Trublot l’approuvait d’un hochement de tête, car lui aussi avait renoncé aux femmes de la société, par terreur des embêtements du lendemain. Et Gueulin, sortant de son flegme, continua à donner des exemples. Un jour, en chemin de fer, une brune superbe, qu’il ne connaissait pas, s’était endormie sur son épaule ; mais il avait réfléchi, qu’en aurait-il fait, en arrivant à la gare ? Un autre jour, après une noce, il avait trouvé dans son lit la femme d’un voisin ; hein ? c’était un peu fort, et il aurait commis la bêtise, sans cette idée que, pour sûr, elle lui demanderait ensuite des bottines.

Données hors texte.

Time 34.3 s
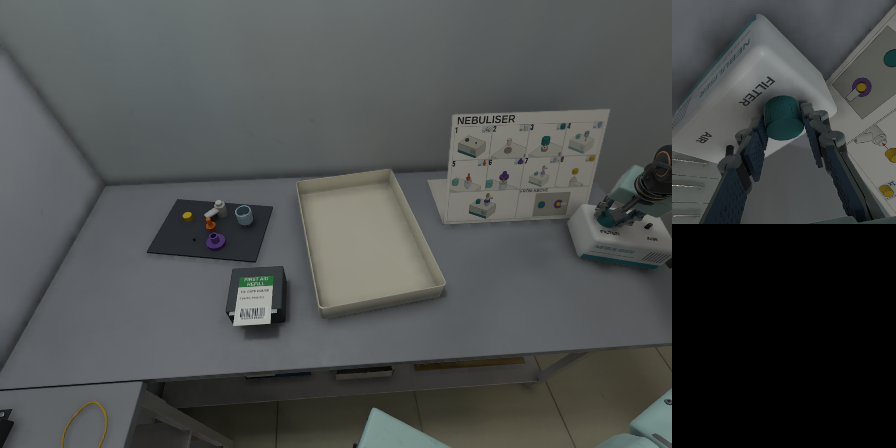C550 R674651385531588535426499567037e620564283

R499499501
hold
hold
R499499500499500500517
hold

— Des occasions, mon oncle ! dit-il en terminant, personne n’a des occasions comme moi ! Mais je me retiens… Tout le monde, d’ailleurs, se retient ; on a peur des suites. Sans ça, parbleu ! ce serait trop agréable. Bonjour, bonsoir, on ne verrait que ça dans les rues.

Bachelard, devenu rêveur, n’écoutait plus. Son tapage était tombé, il avait les yeux humides.

— Si vous étiez bien sages, dit-il brusquement, je vous montrerais quelque chose.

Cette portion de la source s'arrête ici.